Выглядел он просто, непритязательно и неприметно, как рабочий. В его внешнем виде не было ничего особенного. Походка его свидетельствовала о большой кротости, но в то же время и о порядочном своенравии. Держал он себя скромно и в то же время гордо. Его манеры, крайне далекие от какой бы то ни было экстравагантности, выдавали энергию и решимость, и все же и у него, и у других, видевших, как он себе шагает, возникало впечатление, будто он спит на ходу. Нередко простые люди, а также маленькие дети здоровались с ним на улице. Порой на него находила апатия. Взор его излучал душевный покой и огонь живой фантазии. Он любил посмеяться, но вообще черты его лица и его поведение были серьезны.
Во что он себя превратит и как сложится его судьба, было студенту не совсем ясно. Он принадлежал к числу тех, кто готов лучше не стать никем, чем остановиться на полпути и сфальшивить, или впасть в вялость, одним словом, он принадлежал к числу тех, кто в постоянном поиске.
В тот самый момент, когда он был совершенно погружен в напряженную учебу, разразилась война. Все его мысленные сооружения рухнули, и он отправился в лес, чтобы там тщательно схоронить плоды всех своих прежних упорных умственных трудов под камнем первобытных времен. Он быстро взял себя в руки, тихо попрощался со всеми своими толкованиями, всеми своими глубокомысленными занятиями и поспешил туда, где его ждали, чтобы взять в руки оружие и принести воинскую присягу. И вот он уже был солдатом, а карабин стал ему верным добрым другом. По пыльной дороге, распевая песни о родине, шли они навстречу врагу. Началась битва. Тяга к смерти и тяга к жизни смешались в груди студента в одно мощное чувство. Вместе с товарищами он бросился вперед. Снаряды рвались, раненые бедняги стонали, враг бы повержен и битва выиграна. Он остался жив.
Когда его соратники в окопах, где люди жили как первобытные обитатели земли в пещерах, думали о женах и детях, студент вспоминал свой кабинет, по которому он тосковал так же страстно, как влюбленный тоскует о подруге, однако он был философом и потому оставался тверд и спокоен, курил трубку и играл в карты.

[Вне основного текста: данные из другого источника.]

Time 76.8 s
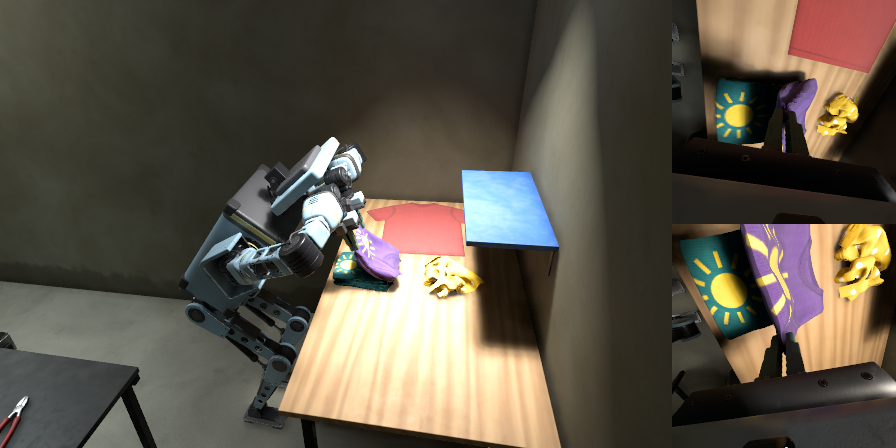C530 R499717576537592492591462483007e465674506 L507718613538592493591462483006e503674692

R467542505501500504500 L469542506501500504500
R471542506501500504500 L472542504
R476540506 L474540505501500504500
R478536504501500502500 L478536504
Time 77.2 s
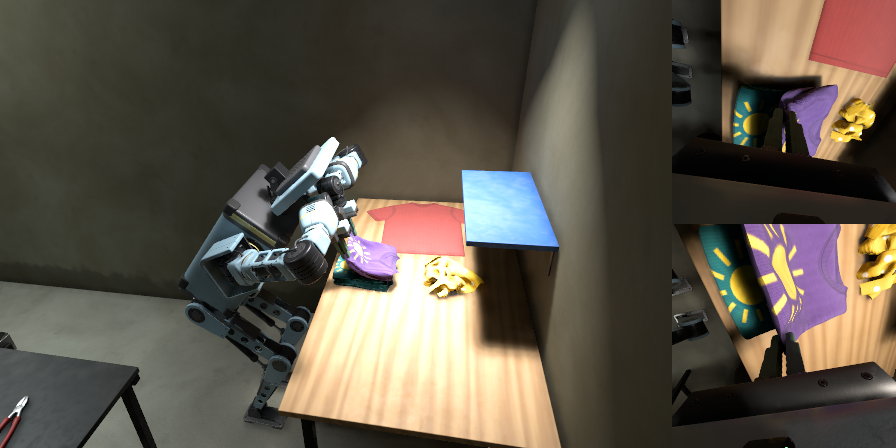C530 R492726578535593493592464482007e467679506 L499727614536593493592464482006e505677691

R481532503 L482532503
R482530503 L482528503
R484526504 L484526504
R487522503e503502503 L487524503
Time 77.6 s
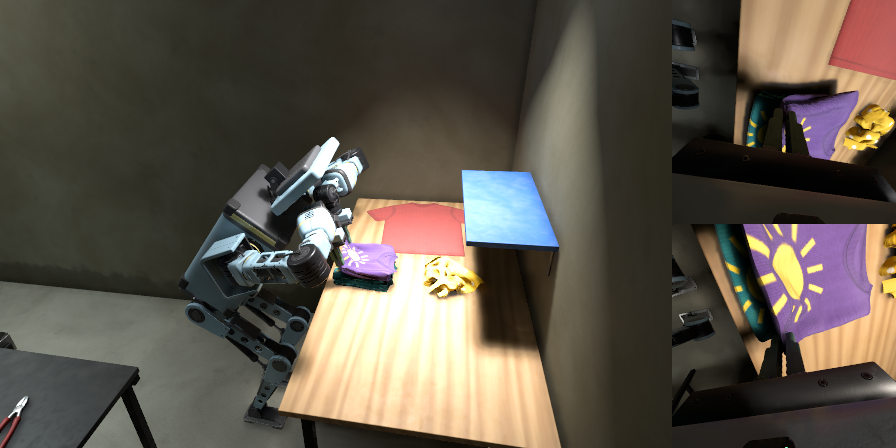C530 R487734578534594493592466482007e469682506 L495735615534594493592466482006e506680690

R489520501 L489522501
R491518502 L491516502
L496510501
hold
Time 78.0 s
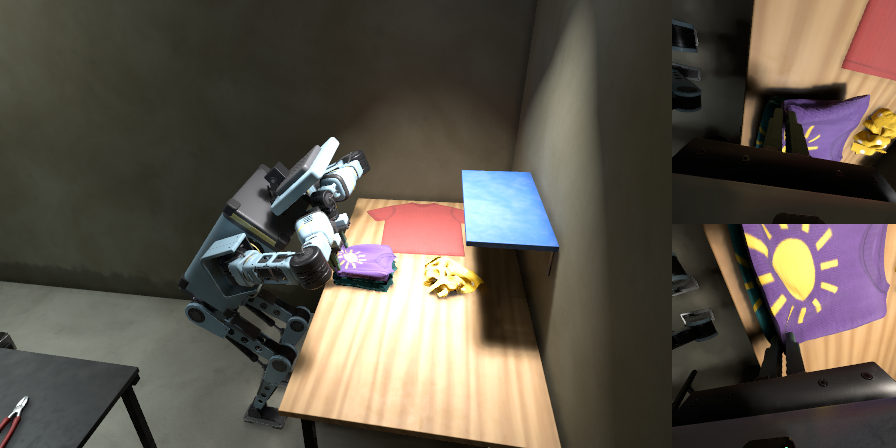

В ожидании и терпении было для него нечто своеобразно пленительное и величественное, а лишения, которым он подвергался, казались почти прекрасными. Порой он забывал, как его зовут и кто он такой. Его дружелюбие и мужество заслужили похвалу. Он был общителен и говорил на грубом языке тех, кому выпала та же доля, что и ему. Его горячим желанием было, чтобы судьба позволила ему в один прекрасный день вернуться невредимым к мирной, свободной жизни и к своим занятиям.